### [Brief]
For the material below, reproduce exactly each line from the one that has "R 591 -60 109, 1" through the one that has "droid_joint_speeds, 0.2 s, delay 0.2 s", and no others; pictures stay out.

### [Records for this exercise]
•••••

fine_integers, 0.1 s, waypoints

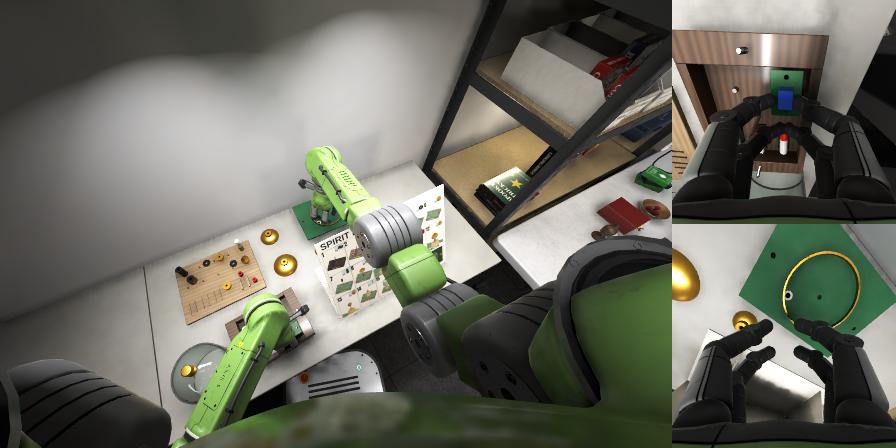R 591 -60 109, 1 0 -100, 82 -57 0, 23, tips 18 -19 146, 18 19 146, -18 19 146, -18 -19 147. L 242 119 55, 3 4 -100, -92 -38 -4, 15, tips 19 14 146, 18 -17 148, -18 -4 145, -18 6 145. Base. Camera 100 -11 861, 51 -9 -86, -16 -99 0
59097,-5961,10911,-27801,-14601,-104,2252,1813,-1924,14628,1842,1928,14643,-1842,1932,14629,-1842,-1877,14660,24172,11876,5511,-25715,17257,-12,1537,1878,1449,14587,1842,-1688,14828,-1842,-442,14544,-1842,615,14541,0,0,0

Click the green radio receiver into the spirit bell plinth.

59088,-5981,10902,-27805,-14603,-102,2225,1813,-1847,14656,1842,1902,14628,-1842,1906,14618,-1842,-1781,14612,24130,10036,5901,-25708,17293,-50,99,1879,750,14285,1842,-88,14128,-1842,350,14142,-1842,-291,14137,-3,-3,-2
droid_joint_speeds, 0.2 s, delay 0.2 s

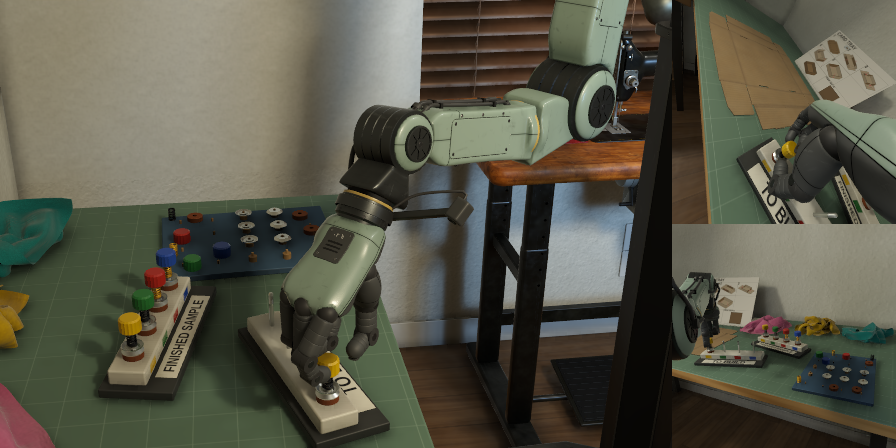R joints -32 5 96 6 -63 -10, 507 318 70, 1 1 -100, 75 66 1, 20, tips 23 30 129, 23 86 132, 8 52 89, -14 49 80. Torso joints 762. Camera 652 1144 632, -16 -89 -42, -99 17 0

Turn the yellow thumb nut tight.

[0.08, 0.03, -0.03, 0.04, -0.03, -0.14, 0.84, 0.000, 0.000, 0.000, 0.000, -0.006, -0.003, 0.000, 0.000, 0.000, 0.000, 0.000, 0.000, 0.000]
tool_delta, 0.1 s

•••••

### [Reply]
R 591 -60 109, 1 0 -100, 82 -57 0, 23, tips 18 -19 146, 18 19 146, -18 19 146, -18 -19 147. L 242 119 55, 3 4 -100, -92 -38 -4, 15, tips 19 14 146, 18 -17 148, -18 -4 145, -18 6 145. Base. Camera 100 -11 861, 51 -9 -86, -16 -99 0
59097,-5961,10911,-27801,-14601,-104,2252,1813,-1924,14628,1842,1928,14643,-1842,1932,14629,-1842,-1877,14660,24172,11876,5511,-25715,17257,-12,1537,1878,1449,14587,1842,-1688,14828,-1842,-442,14544,-1842,615,14541,0,0,0

Click the green radio receiver into the spirit bell plinth.

59088,-5981,10902,-27805,-14603,-102,2225,1813,-1847,14656,1842,1902,14628,-1842,1906,14618,-1842,-1781,14612,24130,10036,5901,-25708,17293,-50,99,1879,750,14285,1842,-88,14128,-1842,350,14142,-1842,-291,14137,-3,-3,-2
droid_joint_speeds, 0.2 s, delay 0.2 s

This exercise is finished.